CHENG TONY KIN SHUN 4
Research Summary
AI-generated summary
RGA CEO Tony Cheng Exercises SARs, Nets 2,366 Shares
What Happened
- Tony K. Cheng, President, CEO and Director of Reinsurance Group of America (RGA), exercised 4,152 stock appreciation rights (SARs) on Feb 10, 2026. The filing reports an acquisition amount of $388,337 (4,152 @ $93.53) linked to the exercise.
- To satisfy taxes/exercise obligations, 1,786 shares were withheld (reported at $217.51 each, totaling ~$388,473), leaving a net settlement of 2,366 shares to Mr. Cheng. The filing shows the derivative conversion/settlement entries (transaction codes M = exercise/conversion, F = tax withholding).
Key Details
- Transaction date: 2026-02-10; Form 4 filed 2026-02-11 (next-day filing).
- Exercise/Conversion: 4,152 SARs (code M) — reported as 4,152 shares acquired at $93.53 (total $388,337).
- Tax withholding: 1,786 shares withheld (code F) at $217.51/share (total ~$388,473) resulting in net 2,366 shares delivered to the insider (F1).
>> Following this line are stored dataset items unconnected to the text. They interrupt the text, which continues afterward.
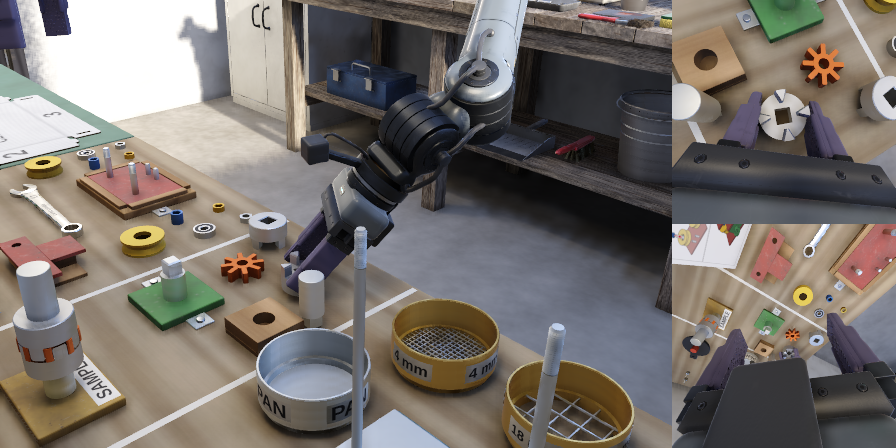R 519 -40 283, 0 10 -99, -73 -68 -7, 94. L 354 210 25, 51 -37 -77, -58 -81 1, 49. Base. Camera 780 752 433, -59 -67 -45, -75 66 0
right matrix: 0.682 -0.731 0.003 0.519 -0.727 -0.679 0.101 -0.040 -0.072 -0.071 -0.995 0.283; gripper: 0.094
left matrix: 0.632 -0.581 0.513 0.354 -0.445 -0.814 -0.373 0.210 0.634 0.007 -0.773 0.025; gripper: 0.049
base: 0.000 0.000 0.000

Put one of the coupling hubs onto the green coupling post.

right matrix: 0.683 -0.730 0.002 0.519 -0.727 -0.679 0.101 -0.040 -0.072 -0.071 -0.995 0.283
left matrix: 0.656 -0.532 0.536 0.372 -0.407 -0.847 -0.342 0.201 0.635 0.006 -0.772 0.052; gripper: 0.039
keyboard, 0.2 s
- Footnote: SARs were granted Mar 4, 2016 and vested in 25% increments each Dec 31, 2016–2019 (F2).
- Shares owned after transaction: not specified in the provided summary of the filing.
- Filing timeliness: appears timely (transaction 2/10/2026; Form 4 filed 2/11/2026).
Context
- This was an exercise/settlement of SARs (a derivative). Part of the shares were withheld to cover tax/exercise obligations, a common "net settlement" or cashless exercise mechanism — not an open-market purchase or sale by the insider.
- Exercises and withholding are typically routine executive compensation actions and do not, by themselves, indicate a change in the insider’s view of the stock. Purchases are generally more direct signals of bullish sentiment.